I’ve been tinkering again. In the last 6 months I’ve been climbing a steep learning curve about blending. I’d decided, mid last year to stop rushing around exploring new territories via endless compositions of more and more fragrances, and to focus my creative energies on finessing my entire product line. That frenzied make-more phase, I’ve since discovered, was triggered by a rapid increase in demand, which meant I was constantly scurrying to please and supply, and just not taking enough time to trust my own aesthetic sense of creative direction. I deeply appreciated the sudden increase in sales, as it enabled me to learn so much about how to proceed, and of course, how not to.
So, I began to rectify a few formulas that had initially pleased me, but left room for improvement. Some blends I now realise were sketches that I now felt needed a little more sharpness or sweetness or more airy lift to them. This is the feature of being an artisan making hand-blended small batch perfume. There’s always opportunity for refinement.
And refinement is to be expected, as any maker gains experience, their skills increase and their understanding of problem-solving expands.

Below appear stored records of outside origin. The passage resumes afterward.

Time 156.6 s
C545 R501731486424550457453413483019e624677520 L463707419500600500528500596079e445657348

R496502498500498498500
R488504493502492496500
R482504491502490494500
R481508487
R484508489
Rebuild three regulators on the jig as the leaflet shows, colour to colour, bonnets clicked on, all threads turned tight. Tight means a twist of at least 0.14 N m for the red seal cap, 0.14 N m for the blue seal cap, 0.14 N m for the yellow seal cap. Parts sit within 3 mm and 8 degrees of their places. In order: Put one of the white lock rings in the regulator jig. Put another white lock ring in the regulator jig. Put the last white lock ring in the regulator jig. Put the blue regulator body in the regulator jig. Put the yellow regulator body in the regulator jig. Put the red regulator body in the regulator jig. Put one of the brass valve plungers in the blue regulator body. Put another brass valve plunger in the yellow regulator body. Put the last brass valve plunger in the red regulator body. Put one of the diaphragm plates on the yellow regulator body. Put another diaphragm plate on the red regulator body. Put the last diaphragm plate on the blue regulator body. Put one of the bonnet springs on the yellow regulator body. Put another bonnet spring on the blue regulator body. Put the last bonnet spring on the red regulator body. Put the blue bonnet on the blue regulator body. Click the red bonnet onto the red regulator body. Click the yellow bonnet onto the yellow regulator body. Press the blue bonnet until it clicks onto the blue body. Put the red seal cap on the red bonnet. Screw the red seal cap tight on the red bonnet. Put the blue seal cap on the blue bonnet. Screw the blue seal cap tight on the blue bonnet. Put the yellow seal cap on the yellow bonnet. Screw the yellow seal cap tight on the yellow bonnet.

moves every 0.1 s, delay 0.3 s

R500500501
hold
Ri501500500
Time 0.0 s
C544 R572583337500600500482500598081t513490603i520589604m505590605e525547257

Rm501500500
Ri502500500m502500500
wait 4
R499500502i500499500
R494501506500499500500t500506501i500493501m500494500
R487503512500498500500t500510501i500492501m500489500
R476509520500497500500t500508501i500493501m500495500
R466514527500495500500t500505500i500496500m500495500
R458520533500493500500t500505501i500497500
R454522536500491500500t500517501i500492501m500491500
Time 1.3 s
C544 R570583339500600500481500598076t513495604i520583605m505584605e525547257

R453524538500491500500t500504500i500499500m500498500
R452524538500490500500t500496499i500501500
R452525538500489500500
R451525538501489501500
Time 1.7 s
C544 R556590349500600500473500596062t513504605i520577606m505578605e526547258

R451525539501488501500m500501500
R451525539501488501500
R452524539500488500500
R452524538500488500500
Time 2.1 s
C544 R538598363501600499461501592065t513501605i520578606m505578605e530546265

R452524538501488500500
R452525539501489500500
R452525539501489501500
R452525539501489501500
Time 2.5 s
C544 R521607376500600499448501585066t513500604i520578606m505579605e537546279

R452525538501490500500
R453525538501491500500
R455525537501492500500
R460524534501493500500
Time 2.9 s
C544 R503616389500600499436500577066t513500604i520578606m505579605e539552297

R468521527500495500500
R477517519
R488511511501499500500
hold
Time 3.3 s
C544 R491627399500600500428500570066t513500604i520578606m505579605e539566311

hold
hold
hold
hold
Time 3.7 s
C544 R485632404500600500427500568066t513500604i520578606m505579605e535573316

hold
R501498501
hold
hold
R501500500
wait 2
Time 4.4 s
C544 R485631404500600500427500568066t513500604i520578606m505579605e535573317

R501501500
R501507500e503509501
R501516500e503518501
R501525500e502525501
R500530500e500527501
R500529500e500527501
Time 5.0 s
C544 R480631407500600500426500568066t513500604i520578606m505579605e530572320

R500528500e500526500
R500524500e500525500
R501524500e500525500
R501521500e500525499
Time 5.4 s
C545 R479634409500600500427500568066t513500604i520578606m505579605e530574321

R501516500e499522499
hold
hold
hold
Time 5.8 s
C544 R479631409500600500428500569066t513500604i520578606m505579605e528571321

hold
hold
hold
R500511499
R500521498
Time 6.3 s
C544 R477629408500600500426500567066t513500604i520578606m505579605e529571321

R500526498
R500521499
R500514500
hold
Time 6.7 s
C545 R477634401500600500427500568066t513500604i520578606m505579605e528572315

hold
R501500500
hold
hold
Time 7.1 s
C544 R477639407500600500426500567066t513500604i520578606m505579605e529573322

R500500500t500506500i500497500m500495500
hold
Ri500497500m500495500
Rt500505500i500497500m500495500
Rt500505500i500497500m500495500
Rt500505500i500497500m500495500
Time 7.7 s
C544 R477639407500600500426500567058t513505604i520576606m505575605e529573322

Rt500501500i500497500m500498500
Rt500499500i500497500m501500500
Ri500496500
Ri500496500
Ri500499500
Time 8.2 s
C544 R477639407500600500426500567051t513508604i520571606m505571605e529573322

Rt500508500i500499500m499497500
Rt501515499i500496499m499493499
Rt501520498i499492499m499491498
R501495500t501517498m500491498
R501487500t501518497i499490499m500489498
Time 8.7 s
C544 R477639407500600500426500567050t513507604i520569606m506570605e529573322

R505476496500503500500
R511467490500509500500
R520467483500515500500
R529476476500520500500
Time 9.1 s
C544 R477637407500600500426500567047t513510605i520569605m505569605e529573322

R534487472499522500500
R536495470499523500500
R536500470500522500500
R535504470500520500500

So, almost every sale that has happened in the last few months has afforded me the opportunity to tweak quite a few formulas as well as to compose additional batches of fragrances that had run short. I also composed just a few new fragrances (not many) for my own creative enjoyment.
I know that many people become very attached to their favourites, and may not agree with me that X needs more blue lotus or more myrrh… they love it just the way it is. So I am keeping 500mls of my original stock in the cool room for those that insist on staying true to their loves. Some fragrances have completely run out and I have decided not to repeat them. That decision rests on the fact that some particular fragrances existed because of an extraordinary batch of raw materials that have since proven to be so different (or unavailable) as to be unable to produce that fragrance in a satisfying way.
I’m working hard to consolidate and refine my entire collection into what I believe is the penultimate version of each and every fragrance and in far larger quantities – so that an incredible choir of fragrances stands in concert, where each and every singer has a powerful voice and absolutely sings in tune. Pitch perfect perfume.
I have added Batch number notifications on my website which also lists any additional notes or formula quantities that have been altered. That way people can contact me and request the exact same batch as the one they have and know so well. Or try the refined version.
I know from experience that many mainstream fragrances have changed and been degraded over time, losing key ingredients, losing longevity or potency. This is largely driven by accounts departments wanting to cut costs. It can be devastating to lose such an intimate companion on our life pathways, where our precious memories are made.
I promise faithfully, that never is a TRNP reformulation less-than. I have not decreased quantities of anything. I have increased the content of some of the more expensive ingredients. So, if the fragrance batch says altered formula, it means I’ve added more Mysore sandalwood or more Taif rose or more Tuberose to really feature that ingredient in the way I always really wanted it to shine. I have listed that change in the product descriptions on my website.
Lastly, I just want to add that natural fragrances, over a period of time, mature and become stronger. The maceration process is an ongoing phase of evolution, as is experienced in fine wines, fortified wines and aged liquors. Certain notes may become more dominant or conversely, be overshadowed by the deeper base notes that take charge over time. At key stages of a fragrance’s development, I’m able to say – it’s time to add more jasmine to lift and sweeten the blend, as the chypre base has really deepened. This is the beauty of making artisan fragrances. The artistry evolves with the fragrance.